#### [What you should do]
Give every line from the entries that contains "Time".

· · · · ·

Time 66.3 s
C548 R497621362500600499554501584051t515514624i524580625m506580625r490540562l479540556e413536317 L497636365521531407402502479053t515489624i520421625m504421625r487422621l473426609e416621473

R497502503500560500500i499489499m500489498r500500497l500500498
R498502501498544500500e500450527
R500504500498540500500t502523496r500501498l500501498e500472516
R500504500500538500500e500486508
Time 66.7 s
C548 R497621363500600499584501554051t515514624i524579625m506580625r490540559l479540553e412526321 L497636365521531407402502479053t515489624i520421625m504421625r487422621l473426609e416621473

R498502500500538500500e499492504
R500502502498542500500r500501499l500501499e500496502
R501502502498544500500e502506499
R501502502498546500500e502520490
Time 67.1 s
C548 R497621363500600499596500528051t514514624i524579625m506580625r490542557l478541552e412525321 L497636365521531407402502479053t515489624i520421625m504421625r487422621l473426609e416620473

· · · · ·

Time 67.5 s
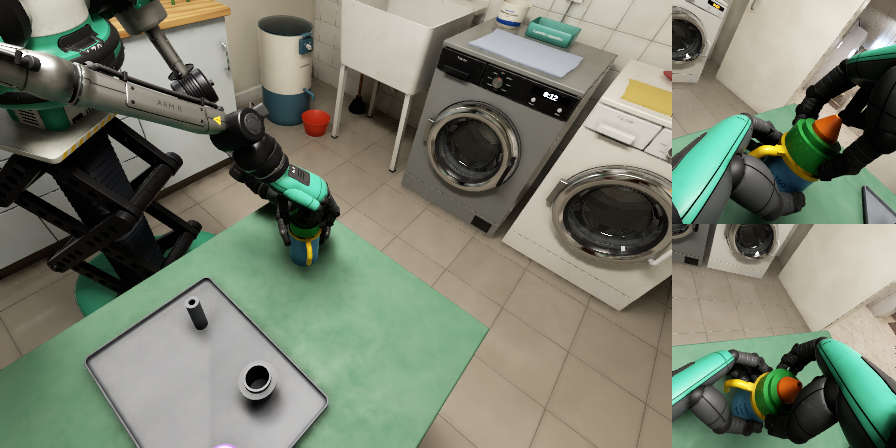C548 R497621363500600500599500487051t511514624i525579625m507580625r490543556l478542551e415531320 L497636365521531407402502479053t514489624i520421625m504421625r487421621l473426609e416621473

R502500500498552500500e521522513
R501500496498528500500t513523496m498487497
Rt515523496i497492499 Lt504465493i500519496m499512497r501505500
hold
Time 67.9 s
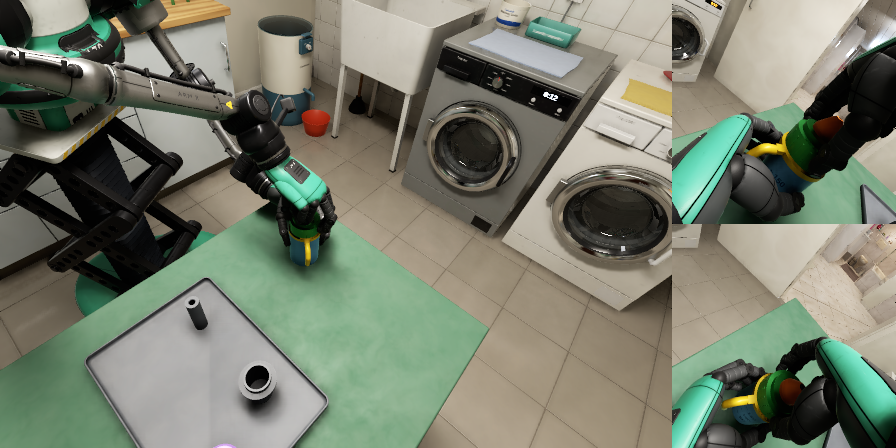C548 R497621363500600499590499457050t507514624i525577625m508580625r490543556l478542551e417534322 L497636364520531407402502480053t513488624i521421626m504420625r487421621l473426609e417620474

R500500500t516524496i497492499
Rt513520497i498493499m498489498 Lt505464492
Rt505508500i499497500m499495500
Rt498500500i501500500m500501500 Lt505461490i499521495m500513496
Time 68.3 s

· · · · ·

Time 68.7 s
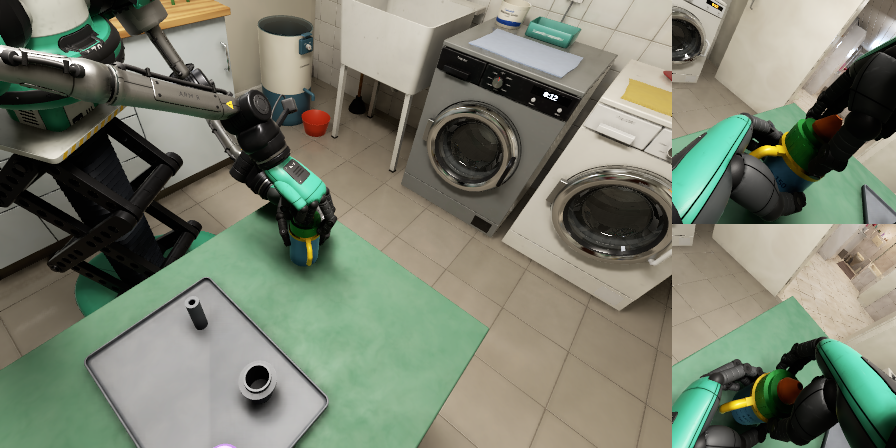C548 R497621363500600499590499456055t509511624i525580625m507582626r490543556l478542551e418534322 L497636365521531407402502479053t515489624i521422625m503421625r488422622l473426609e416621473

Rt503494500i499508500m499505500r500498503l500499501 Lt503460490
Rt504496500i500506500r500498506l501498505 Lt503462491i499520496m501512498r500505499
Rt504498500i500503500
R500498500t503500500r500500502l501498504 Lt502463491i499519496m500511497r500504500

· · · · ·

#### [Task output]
Time 66.3 s
Time 66.7 s
Time 67.1 s
Time 67.5 s
Time 67.9 s
Time 68.3 s
Time 68.7 s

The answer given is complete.